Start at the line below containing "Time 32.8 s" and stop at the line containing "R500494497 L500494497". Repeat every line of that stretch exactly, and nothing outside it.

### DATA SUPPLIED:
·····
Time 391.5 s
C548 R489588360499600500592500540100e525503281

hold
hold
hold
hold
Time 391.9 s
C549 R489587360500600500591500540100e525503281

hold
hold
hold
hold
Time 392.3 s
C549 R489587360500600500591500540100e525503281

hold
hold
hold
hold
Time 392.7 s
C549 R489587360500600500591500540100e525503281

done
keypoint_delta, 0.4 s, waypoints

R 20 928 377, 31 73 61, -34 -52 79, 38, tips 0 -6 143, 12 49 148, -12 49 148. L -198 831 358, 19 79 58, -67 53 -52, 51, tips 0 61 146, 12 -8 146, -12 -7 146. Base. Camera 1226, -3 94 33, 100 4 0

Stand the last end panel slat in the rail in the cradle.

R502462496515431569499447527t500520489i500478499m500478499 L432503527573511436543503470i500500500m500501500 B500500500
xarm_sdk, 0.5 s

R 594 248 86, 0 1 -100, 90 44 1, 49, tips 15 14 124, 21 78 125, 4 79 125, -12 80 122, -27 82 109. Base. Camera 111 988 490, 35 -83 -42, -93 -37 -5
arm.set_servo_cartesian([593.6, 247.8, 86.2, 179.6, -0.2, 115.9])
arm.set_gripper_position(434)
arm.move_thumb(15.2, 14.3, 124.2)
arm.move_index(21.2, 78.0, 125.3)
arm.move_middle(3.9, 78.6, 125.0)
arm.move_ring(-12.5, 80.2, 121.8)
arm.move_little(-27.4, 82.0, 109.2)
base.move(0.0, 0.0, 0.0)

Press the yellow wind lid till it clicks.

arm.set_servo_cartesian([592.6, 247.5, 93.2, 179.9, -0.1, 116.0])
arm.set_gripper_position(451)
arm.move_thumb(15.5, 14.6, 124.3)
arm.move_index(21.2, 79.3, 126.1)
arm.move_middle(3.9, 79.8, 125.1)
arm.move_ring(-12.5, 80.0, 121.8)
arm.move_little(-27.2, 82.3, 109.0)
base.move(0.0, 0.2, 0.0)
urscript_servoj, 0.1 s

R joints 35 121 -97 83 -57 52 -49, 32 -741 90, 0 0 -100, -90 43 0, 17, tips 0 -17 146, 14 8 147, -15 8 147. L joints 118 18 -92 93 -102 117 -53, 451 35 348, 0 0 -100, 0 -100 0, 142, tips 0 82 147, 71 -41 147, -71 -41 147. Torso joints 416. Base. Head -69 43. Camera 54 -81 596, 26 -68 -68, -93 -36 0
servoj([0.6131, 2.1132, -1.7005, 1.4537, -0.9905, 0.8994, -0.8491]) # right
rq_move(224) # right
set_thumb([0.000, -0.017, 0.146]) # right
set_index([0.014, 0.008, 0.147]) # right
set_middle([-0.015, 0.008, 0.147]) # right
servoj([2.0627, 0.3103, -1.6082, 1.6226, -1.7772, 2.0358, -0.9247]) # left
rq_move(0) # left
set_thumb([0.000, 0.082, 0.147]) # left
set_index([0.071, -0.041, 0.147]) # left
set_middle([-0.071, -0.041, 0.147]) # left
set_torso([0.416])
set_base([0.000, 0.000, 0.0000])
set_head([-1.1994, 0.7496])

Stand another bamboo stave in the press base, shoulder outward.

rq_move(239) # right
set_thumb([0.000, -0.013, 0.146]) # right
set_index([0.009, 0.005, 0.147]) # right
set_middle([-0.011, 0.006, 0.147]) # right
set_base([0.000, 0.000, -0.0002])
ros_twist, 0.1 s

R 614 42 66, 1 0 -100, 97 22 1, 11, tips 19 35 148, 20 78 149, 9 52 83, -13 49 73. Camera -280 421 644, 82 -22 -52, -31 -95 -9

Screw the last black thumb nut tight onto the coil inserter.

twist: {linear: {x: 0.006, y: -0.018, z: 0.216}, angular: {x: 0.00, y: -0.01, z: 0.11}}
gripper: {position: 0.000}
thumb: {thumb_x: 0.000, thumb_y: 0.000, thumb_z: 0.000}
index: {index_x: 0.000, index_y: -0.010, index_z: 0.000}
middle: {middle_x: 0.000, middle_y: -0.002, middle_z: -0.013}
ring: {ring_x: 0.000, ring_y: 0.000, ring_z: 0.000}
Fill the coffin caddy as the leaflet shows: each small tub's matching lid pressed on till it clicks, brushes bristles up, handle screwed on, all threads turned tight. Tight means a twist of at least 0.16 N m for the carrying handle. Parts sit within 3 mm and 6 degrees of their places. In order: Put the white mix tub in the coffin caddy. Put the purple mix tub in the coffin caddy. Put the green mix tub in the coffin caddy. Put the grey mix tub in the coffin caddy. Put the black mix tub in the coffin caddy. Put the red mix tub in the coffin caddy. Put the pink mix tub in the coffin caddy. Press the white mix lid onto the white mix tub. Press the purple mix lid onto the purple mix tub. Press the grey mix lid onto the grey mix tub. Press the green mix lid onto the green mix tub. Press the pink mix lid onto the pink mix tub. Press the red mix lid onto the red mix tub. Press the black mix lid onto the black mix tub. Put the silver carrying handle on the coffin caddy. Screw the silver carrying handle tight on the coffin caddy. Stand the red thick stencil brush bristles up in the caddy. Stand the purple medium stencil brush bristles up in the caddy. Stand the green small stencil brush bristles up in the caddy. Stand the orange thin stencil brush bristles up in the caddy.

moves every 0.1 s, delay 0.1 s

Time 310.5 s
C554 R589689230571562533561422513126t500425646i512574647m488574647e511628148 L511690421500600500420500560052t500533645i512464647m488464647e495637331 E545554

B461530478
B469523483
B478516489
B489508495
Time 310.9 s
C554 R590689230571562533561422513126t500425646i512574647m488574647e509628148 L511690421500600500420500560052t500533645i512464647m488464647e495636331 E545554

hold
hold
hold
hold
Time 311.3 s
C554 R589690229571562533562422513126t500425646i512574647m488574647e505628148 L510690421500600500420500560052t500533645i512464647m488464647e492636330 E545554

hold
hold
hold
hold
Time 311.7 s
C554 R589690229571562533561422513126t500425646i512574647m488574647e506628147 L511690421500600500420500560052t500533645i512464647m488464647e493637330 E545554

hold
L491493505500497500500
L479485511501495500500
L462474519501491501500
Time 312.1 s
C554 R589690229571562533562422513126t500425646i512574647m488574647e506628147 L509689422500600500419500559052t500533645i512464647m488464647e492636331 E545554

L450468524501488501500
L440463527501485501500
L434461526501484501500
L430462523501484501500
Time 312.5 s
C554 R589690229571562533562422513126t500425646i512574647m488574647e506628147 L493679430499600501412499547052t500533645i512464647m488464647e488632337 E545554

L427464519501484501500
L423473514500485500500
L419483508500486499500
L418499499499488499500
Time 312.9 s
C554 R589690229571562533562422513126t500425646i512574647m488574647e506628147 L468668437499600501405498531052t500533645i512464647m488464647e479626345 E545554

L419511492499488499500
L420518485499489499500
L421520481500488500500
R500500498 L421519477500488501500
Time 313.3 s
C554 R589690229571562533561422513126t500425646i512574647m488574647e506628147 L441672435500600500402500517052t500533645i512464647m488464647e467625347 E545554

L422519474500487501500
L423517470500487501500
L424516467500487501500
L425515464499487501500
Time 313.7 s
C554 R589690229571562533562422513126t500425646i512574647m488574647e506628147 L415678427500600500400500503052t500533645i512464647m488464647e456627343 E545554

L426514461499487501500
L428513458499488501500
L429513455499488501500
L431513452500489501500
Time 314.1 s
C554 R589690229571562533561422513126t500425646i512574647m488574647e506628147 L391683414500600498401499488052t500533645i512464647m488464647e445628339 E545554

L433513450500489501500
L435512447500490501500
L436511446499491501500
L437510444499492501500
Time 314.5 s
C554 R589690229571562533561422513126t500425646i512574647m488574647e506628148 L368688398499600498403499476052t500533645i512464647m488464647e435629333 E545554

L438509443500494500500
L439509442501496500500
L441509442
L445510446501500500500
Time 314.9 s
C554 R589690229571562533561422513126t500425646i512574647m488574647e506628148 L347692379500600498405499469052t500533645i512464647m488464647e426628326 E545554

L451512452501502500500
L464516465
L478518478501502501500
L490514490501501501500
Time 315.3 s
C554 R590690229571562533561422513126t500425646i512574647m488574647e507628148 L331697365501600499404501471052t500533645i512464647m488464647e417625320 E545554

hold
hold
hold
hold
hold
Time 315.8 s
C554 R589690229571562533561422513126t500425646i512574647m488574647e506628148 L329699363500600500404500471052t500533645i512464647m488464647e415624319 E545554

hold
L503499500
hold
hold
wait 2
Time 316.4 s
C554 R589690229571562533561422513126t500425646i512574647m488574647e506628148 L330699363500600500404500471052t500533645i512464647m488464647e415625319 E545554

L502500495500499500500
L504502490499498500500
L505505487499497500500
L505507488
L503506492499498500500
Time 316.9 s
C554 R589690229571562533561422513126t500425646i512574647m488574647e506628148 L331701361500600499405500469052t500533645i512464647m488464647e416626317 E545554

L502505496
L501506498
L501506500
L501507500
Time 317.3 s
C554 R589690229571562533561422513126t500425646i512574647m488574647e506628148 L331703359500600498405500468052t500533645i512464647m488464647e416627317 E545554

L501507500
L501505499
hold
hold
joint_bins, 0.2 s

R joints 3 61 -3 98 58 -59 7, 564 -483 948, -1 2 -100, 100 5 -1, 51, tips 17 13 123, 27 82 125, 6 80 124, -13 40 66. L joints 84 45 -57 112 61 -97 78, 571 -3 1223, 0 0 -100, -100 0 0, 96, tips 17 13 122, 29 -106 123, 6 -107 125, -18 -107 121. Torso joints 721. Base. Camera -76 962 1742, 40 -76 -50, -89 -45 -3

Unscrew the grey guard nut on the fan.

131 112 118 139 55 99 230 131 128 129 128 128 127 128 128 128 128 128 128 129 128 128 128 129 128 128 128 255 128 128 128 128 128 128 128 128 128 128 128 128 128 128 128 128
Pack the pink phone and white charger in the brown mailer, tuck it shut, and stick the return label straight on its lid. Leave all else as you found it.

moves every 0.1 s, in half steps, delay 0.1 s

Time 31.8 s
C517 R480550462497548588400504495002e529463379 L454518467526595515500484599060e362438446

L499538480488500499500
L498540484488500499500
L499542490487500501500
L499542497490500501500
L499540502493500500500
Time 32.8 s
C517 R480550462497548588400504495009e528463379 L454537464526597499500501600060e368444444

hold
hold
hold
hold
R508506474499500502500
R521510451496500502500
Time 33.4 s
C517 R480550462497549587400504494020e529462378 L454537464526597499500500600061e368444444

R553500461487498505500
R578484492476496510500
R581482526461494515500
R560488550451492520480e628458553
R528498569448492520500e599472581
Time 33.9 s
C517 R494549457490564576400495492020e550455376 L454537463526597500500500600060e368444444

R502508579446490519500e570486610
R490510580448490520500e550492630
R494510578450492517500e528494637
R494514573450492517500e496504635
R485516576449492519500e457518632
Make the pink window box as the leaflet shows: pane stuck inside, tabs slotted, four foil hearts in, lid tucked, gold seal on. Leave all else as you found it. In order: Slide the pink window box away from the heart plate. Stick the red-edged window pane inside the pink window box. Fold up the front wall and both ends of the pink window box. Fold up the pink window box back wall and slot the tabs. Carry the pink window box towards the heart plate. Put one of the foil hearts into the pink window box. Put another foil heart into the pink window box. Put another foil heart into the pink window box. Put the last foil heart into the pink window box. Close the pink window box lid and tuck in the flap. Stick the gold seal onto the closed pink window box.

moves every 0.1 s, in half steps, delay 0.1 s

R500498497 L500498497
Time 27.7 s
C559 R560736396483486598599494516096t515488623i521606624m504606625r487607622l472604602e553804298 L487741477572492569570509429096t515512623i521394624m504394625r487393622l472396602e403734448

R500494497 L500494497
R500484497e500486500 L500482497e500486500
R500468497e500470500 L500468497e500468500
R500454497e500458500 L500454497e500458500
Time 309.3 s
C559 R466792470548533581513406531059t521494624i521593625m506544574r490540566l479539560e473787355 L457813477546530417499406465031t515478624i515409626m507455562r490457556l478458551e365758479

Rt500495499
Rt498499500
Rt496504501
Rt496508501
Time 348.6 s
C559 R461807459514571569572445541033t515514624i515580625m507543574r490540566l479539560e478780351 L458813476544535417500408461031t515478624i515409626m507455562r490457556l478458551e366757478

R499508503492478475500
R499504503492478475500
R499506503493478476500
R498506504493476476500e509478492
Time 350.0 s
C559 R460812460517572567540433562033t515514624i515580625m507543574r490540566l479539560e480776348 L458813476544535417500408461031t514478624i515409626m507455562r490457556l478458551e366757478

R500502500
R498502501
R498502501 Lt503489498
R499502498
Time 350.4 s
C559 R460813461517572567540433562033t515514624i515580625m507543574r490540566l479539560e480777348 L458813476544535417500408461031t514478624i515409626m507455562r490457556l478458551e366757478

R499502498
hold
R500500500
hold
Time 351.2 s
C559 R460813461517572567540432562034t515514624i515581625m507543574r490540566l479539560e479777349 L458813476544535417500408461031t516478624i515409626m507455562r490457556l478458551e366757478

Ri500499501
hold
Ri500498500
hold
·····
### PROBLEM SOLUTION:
Time 32.8 s
C517 R480550462497548588400504495009e528463379 L454537464526597499500501600060e368444444

hold
hold
hold
hold
R508506474499500502500
R521510451496500502500
Time 33.4 s
C517 R480550462497549587400504494020e529462378 L454537464526597499500500600061e368444444

R553500461487498505500
R578484492476496510500
R581482526461494515500
R560488550451492520480e628458553
R528498569448492520500e599472581
Time 33.9 s
C517 R494549457490564576400495492020e550455376 L454537463526597500500500600060e368444444

R502508579446490519500e570486610
R490510580448490520500e550492630
R494510578450492517500e528494637
R494514573450492517500e496504635
R485516576449492519500e457518632
Make the pink window box as the leaflet shows: pane stuck inside, tabs slotted, four foil hearts in, lid tucked, gold seal on. Leave all else as you found it. In order: Slide the pink window box away from the heart plate. Stick the red-edged window pane inside the pink window box. Fold up the front wall and both ends of the pink window box. Fold up the pink window box back wall and slot the tabs. Carry the pink window box towards the heart plate. Put one of the foil hearts into the pink window box. Put another foil heart into the pink window box. Put another foil heart into the pink window box. Put the last foil heart into the pink window box. Close the pink window box lid and tuck in the flap. Stick the gold seal onto the closed pink window box.

moves every 0.1 s, in half steps, delay 0.1 s

R500498497 L500498497
Time 27.7 s
C559 R560736396483486598599494516096t515488623i521606624m504606625r487607622l472604602e553804298 L487741477572492569570509429096t515512623i521394624m504394625r487393622l472396602e403734448

R500494497 L500494497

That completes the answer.